Carl and Irmgard Heumann, Thomas' parents, before his birth - likely around the time of their marriage in 1919.
 
  
Thomas and Edith Heumann (my parents), around 1995 or 2000.
 

The three legs are not, and have never been, equal in length or in strength. The ups and downs and imbalances in my life were in large part due to the constant shifting of that tripod. It's a good thing that a tripod never wobbles or rocks; it can slant, it can teeter, it can be firm or precarious, but it can never wobble.

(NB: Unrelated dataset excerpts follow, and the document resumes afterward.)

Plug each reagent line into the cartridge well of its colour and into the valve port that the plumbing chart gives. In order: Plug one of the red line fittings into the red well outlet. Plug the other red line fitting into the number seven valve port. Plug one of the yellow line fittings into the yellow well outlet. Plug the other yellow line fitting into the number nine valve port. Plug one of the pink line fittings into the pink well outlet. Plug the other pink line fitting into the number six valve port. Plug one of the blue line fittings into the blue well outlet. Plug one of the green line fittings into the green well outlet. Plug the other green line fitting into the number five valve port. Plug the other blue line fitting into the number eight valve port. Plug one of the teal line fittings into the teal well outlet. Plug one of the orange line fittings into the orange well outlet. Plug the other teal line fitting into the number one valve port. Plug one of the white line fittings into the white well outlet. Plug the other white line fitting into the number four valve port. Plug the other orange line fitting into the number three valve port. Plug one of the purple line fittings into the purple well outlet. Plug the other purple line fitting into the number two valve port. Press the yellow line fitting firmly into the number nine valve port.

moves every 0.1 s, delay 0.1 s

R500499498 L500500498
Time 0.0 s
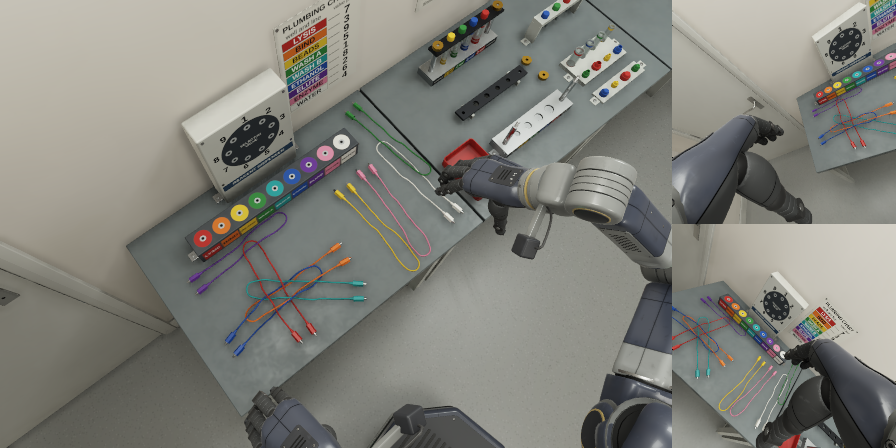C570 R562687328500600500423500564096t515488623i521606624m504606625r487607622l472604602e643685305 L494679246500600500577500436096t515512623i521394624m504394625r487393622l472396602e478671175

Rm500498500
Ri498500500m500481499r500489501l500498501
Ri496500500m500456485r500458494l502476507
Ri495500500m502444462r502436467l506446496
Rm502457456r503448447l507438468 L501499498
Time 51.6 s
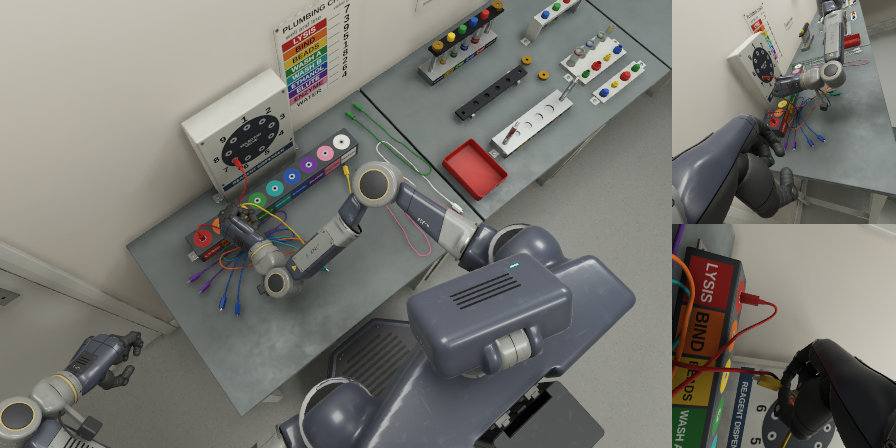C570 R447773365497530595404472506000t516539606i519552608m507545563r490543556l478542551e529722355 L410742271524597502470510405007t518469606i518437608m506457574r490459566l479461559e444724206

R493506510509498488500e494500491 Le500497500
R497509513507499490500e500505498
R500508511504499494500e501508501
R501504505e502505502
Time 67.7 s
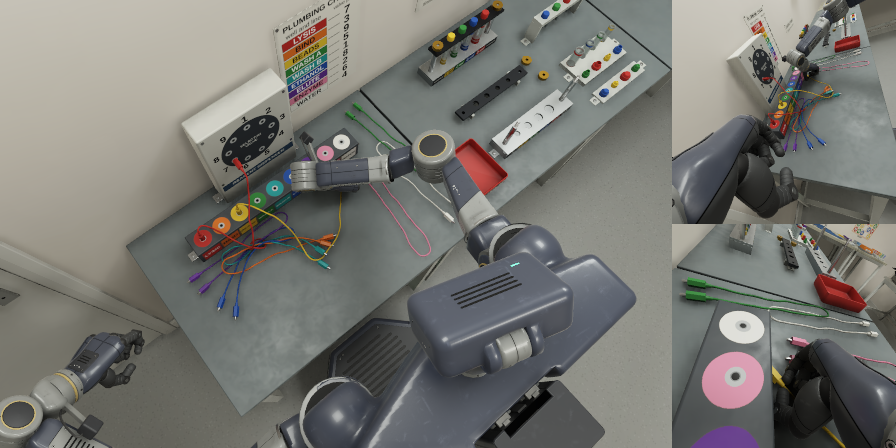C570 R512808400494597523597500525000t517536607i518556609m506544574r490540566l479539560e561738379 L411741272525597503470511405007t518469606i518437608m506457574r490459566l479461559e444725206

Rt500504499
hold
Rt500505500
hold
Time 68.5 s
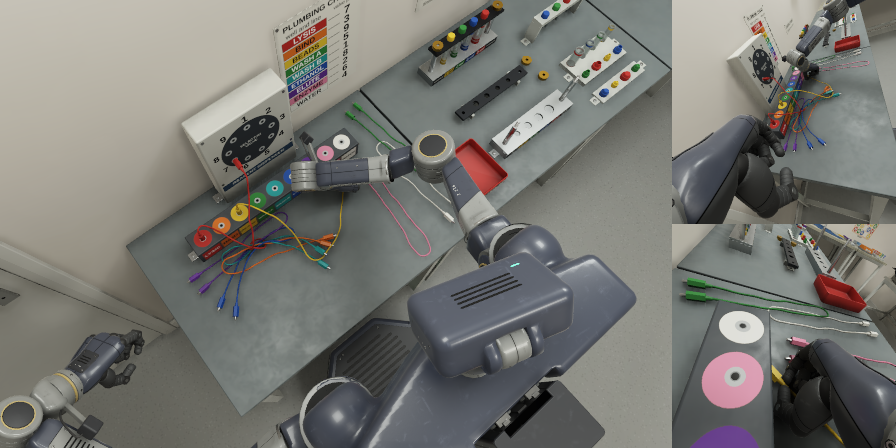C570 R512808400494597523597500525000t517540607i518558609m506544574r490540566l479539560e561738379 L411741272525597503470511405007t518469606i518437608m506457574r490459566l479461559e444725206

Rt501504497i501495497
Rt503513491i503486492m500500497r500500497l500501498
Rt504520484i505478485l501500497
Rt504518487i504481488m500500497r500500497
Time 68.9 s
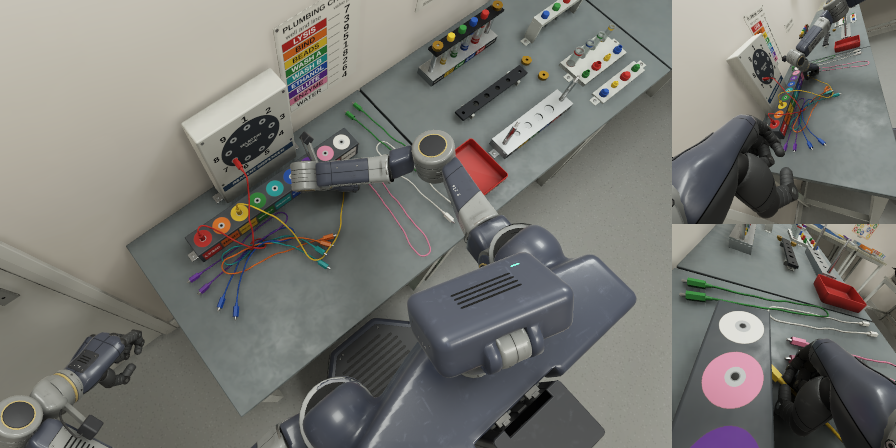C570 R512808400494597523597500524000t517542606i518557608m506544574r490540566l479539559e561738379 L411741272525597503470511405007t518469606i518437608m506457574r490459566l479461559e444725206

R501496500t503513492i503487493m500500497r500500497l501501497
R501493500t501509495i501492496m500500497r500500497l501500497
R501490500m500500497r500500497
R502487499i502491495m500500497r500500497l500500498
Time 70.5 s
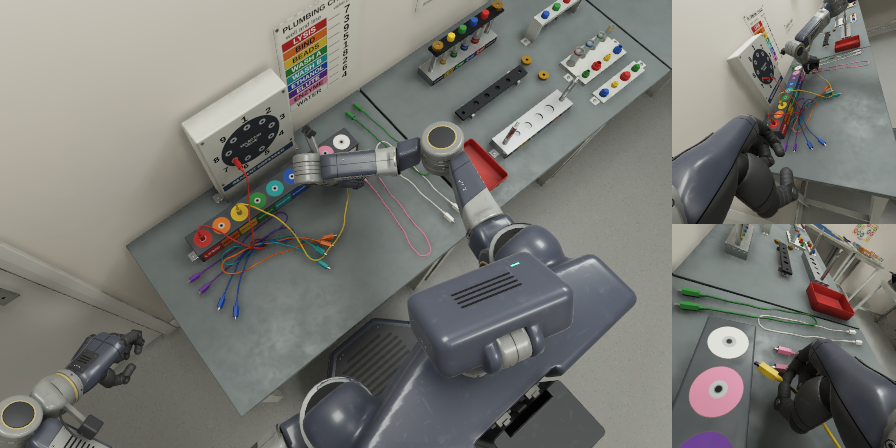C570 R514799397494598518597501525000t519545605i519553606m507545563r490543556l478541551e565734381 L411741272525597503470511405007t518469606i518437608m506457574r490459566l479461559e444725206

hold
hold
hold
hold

My letters of the late 1940s preached and kvetched of self-importance, only to suddenly flip into the warm and thoughtful ponderings of a poet. How could Gisela, with her dreamy, unrealistic flights of fancy and optimism, love me? How could warm and down-to-earth Ingrid love me? They both did, and both must have been more accepting and forgiving than I gave them credit for. They were mature enough to make the allowances I wasn't willing to make.